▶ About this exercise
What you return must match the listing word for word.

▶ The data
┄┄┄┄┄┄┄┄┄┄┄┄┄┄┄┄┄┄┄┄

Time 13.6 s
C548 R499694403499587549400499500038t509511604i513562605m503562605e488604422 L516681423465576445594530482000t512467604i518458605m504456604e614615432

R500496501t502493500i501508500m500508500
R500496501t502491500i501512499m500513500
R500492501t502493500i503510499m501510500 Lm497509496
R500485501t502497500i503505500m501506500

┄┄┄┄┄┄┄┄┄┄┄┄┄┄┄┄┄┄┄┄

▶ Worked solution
Time 13.6 s
C548 R499694403499587549400499500038t509511604i513562605m503562605e488604422 L516681423465576445594530482000t512467604i518458605m504456604e614615432

R500496501t502493500i501508500m500508500
R500496501t502491500i501512499m500513500
R500492501t502493500i503510499m501510500 Lm497509496
R500485501t502497500i503505500m501506500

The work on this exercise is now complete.